Io non lo so in che anfratto di mondo si trova momentaneamente il mio cervello.
Ma forse non è il cervello che sta in un posto sbagliato, forse è un altro organo vitale quello dislocato.

Io non capisco.

A me non va di ammettere nulla, perchè qualsiasi considerazione sarebbe sbagliata e avventata. A me non va di dire se ora come ora sto male o bene, perchè è un po' tutti e due.  A me non va di parlare perchè metterei in imbarazzo qualcuno. A me le parole scoppiano dentro, ma non lo sanno neanche loro come e se uscissero il loro prodotto sarebbe più o meno un   mha... ah.. bha...  A me sembra che il giorno prima mi viene da ridere ed il giorno dopo mi viene da piangere. A me sembra che forse sto aspettando una confessione che non arriverà mai e non arriverà perchè non esiste, non perchè tarda ad uscire.

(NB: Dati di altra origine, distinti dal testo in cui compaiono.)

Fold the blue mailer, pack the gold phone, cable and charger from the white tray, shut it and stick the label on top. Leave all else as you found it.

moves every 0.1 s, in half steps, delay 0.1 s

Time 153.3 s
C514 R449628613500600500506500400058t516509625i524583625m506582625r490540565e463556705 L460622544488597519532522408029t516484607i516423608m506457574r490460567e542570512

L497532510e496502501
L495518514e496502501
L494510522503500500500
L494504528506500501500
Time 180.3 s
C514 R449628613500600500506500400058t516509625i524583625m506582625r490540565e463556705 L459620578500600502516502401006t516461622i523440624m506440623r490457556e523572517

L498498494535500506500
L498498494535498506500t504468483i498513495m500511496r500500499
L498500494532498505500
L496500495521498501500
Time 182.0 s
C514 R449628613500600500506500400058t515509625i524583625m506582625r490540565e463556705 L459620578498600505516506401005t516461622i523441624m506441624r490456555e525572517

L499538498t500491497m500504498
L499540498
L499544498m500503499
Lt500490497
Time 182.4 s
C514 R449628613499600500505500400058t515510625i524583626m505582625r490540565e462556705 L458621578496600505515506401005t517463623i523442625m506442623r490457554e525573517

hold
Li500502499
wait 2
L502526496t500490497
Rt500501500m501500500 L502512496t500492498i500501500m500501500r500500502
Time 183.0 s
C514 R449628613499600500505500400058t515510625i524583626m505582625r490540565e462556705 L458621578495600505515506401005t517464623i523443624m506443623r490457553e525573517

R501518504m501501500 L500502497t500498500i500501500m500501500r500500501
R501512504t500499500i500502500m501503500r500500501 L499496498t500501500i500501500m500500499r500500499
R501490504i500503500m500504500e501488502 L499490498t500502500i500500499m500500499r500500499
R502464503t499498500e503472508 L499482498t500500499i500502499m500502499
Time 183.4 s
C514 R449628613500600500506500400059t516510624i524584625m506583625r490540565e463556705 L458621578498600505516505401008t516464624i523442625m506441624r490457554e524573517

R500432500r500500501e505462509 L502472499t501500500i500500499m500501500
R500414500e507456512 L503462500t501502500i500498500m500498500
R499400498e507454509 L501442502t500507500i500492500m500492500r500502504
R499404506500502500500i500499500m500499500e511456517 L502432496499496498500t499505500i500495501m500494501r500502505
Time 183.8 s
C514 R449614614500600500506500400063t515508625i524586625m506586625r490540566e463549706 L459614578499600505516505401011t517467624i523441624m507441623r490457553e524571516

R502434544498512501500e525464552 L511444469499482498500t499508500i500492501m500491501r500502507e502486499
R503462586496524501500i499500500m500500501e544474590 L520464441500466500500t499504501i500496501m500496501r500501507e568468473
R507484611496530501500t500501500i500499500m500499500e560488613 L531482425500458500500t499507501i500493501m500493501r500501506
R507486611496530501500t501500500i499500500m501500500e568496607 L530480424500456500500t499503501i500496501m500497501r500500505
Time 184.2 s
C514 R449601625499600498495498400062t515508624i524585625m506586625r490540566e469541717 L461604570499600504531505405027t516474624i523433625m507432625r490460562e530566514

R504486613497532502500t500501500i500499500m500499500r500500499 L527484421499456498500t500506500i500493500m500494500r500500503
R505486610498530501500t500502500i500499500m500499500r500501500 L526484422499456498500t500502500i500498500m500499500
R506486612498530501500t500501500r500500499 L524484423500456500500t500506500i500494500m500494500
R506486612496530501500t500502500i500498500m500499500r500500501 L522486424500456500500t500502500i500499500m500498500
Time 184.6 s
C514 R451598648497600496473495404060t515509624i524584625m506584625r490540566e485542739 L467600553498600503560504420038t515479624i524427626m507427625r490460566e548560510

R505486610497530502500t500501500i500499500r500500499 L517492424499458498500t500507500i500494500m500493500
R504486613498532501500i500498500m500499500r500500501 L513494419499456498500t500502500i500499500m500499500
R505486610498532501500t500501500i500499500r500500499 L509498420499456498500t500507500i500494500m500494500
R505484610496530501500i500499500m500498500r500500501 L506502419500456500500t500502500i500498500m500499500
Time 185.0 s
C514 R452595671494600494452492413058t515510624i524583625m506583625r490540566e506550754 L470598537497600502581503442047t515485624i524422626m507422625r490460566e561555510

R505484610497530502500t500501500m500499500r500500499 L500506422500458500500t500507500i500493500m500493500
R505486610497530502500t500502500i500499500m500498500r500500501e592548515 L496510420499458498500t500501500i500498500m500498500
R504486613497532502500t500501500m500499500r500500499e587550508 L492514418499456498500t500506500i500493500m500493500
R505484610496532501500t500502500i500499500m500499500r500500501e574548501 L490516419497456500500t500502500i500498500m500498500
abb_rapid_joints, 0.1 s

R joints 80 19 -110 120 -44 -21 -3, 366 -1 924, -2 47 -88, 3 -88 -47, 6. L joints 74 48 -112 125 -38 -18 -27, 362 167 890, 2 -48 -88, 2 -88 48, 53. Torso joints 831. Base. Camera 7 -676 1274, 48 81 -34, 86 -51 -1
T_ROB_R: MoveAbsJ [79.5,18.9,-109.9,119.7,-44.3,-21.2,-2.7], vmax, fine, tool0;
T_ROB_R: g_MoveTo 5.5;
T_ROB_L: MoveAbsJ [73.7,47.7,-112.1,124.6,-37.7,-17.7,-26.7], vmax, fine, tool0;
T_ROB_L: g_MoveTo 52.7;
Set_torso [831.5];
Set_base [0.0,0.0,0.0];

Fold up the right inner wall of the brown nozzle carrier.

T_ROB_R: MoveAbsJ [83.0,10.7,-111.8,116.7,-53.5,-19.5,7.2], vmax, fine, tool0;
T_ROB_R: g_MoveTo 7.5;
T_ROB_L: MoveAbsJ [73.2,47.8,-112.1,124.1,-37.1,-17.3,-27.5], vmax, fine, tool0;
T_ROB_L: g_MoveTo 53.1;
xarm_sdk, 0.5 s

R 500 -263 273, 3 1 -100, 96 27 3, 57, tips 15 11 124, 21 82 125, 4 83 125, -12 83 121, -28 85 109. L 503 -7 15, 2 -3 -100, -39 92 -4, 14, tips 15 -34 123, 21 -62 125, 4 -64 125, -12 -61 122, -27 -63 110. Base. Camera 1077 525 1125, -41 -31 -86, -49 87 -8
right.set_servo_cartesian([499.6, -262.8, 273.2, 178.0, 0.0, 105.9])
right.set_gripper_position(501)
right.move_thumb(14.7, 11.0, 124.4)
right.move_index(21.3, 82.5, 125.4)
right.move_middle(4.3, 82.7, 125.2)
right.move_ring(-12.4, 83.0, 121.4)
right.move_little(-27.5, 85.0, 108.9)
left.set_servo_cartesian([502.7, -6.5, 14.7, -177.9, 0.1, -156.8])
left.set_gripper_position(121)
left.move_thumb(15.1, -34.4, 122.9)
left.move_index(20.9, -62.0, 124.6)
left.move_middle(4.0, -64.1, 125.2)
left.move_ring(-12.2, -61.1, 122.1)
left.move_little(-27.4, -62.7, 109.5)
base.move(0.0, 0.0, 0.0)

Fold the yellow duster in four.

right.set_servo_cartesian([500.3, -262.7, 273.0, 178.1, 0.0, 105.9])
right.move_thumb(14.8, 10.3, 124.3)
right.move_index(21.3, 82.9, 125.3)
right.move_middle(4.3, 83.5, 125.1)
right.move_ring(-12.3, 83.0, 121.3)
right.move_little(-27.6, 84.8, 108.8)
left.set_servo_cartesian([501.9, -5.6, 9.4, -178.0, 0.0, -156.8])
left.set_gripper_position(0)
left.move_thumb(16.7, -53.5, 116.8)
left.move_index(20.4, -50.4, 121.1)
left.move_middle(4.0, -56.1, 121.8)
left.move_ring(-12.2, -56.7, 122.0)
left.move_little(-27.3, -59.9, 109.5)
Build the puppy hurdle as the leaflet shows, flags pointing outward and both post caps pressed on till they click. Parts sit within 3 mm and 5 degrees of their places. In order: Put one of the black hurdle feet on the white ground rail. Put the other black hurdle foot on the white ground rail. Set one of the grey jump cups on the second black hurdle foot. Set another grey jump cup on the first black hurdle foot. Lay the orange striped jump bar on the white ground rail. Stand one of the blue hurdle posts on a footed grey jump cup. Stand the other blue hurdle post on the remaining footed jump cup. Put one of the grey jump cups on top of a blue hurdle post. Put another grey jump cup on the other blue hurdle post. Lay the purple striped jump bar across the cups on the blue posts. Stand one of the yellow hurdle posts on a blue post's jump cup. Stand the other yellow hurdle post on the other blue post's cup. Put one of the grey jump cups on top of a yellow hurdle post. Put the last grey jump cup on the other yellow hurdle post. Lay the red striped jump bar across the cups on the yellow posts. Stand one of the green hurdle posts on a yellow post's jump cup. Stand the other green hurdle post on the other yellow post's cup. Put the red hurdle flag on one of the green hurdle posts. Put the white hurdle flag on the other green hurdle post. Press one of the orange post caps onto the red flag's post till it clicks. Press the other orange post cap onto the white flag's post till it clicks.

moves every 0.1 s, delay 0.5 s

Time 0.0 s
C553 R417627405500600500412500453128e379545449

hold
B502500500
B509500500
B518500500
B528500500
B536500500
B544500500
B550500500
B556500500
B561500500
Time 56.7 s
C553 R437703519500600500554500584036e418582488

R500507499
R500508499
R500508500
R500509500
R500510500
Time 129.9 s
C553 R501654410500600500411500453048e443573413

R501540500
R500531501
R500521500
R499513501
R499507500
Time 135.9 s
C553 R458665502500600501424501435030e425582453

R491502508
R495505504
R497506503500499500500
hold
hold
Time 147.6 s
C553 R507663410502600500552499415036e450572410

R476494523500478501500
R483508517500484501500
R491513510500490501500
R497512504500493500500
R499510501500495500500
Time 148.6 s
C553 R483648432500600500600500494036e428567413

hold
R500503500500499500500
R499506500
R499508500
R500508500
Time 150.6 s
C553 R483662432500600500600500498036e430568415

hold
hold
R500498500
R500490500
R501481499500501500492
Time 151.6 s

Roma è troppo caotica in questi giorni, quasi quanto la mia testa. E' per questo che si crea uno strano stato di equilibrio tra interno ed esterno, anche se in realtà l'equilibrio non c'è.

Osmosi di pensieri.

Non svendono più gli abbracci di una volta, quelli che ti dicevano un po' tutto ed un po' niente.

. tra le nuvole, fifi .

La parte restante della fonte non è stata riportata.